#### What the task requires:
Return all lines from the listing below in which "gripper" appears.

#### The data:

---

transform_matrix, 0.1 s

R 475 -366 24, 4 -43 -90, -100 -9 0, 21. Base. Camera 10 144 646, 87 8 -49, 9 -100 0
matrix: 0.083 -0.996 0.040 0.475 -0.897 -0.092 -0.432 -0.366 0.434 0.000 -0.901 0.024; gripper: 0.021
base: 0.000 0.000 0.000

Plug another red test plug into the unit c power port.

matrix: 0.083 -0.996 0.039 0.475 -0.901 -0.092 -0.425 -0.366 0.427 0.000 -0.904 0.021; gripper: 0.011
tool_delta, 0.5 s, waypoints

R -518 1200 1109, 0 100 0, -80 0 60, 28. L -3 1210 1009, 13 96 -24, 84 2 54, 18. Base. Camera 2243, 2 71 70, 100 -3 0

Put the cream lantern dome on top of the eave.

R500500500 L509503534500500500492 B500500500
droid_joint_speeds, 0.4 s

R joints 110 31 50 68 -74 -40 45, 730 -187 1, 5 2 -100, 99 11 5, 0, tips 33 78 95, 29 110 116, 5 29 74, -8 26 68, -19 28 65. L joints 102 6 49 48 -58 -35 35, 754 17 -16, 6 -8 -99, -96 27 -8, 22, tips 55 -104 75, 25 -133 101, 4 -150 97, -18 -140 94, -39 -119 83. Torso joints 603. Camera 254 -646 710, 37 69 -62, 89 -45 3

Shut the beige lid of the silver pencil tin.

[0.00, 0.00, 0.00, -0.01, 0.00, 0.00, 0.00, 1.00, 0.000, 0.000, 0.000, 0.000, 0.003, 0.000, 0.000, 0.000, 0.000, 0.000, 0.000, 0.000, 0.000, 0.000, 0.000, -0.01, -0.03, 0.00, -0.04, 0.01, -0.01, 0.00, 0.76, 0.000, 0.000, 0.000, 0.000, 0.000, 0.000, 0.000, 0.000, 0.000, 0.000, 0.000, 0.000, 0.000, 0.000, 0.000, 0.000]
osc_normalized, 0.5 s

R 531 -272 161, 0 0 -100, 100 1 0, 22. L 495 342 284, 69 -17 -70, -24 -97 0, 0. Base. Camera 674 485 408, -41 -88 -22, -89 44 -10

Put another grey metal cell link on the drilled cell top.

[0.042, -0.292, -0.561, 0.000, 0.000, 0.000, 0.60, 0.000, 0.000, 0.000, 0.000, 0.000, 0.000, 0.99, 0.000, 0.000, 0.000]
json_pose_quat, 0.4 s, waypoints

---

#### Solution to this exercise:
matrix: 0.083 -0.996 0.040 0.475 -0.897 -0.092 -0.432 -0.366 0.434 0.000 -0.901 0.024; gripper: 0.021
matrix: 0.083 -0.996 0.039 0.475 -0.901 -0.092 -0.425 -0.366 0.427 0.000 -0.904 0.021; gripper: 0.011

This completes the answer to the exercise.